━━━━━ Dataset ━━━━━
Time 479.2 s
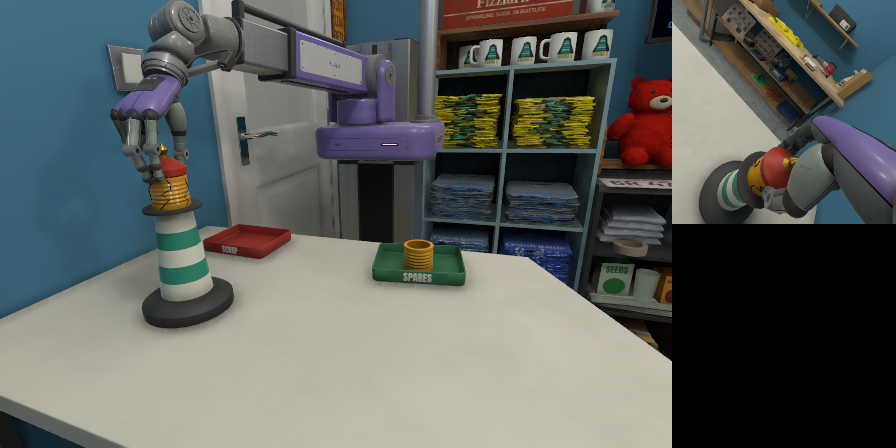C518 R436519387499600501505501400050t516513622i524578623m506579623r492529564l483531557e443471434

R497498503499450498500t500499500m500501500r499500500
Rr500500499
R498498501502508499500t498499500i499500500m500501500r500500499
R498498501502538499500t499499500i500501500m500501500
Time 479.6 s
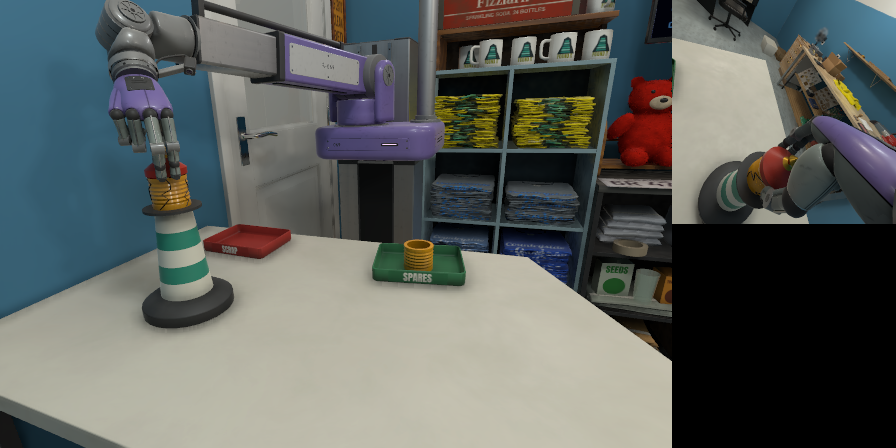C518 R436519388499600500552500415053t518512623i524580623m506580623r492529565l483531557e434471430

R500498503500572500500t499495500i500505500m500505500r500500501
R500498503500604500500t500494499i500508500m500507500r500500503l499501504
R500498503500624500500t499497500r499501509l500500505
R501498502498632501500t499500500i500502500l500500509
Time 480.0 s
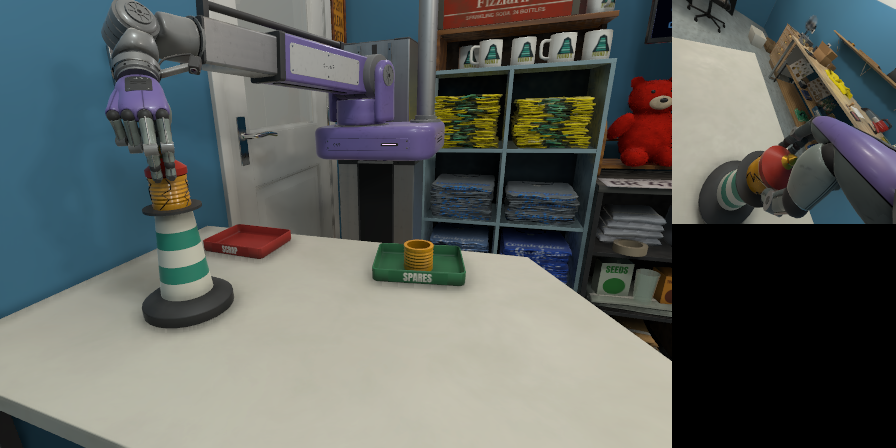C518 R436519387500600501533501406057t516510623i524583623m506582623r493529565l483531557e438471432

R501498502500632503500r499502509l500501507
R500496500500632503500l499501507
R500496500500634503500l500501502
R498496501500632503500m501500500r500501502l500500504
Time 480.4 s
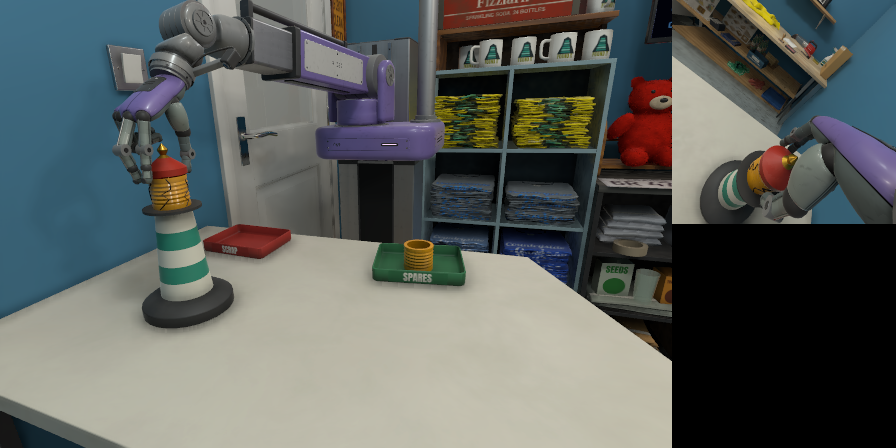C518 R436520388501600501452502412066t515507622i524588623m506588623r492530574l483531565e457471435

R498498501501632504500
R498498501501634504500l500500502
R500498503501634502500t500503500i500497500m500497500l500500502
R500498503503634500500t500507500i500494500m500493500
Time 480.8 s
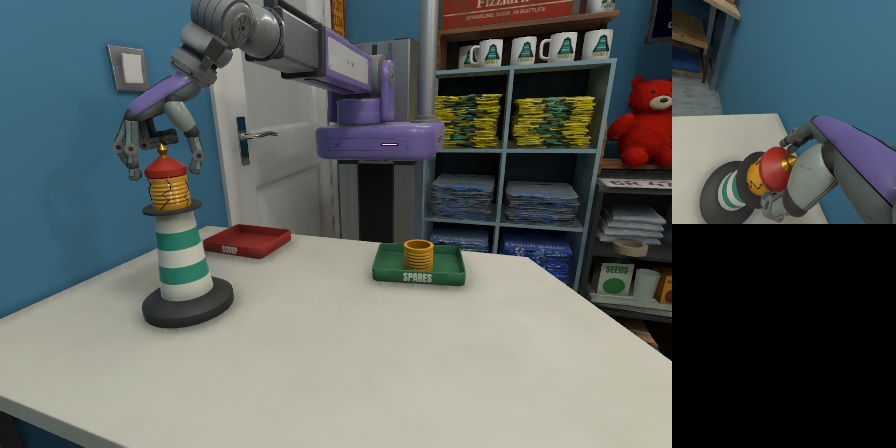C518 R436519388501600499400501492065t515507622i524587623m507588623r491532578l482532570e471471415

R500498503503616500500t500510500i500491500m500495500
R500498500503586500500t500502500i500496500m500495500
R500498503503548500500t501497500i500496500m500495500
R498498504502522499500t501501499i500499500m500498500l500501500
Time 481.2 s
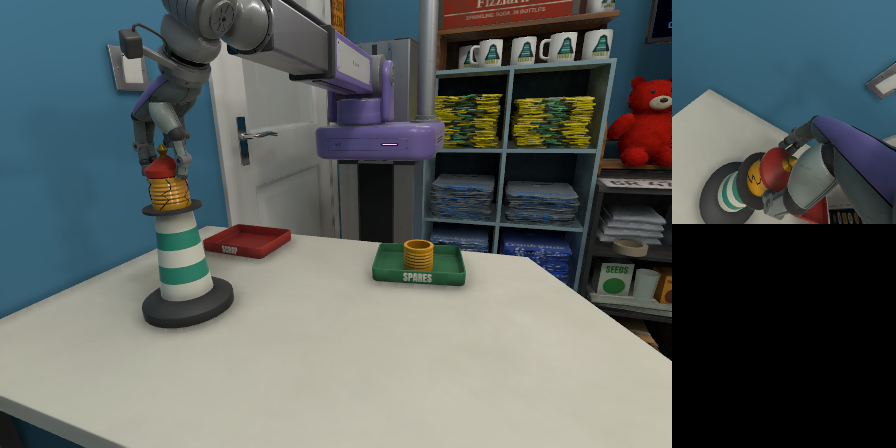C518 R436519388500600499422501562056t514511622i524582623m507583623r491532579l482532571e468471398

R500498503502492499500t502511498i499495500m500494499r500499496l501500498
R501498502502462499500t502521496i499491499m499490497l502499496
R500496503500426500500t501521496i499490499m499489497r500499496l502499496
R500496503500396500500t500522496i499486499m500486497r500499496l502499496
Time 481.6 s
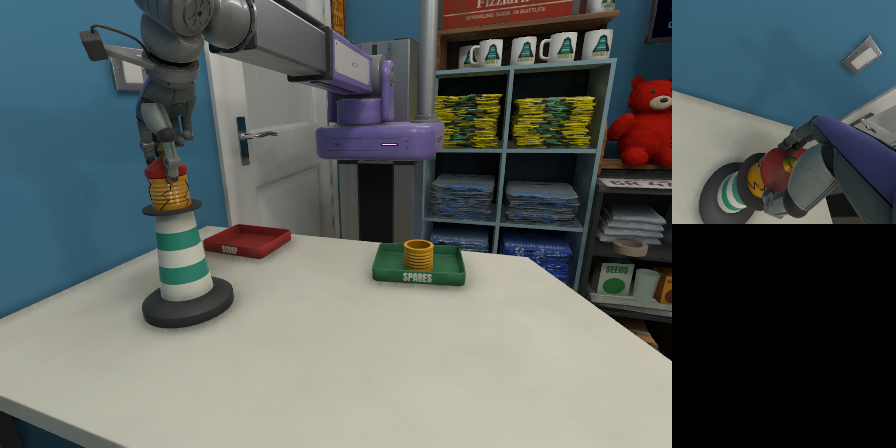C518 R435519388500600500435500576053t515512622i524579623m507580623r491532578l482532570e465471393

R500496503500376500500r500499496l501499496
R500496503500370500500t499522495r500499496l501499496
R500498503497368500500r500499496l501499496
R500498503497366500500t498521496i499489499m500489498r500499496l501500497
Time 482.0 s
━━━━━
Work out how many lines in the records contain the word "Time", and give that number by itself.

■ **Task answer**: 8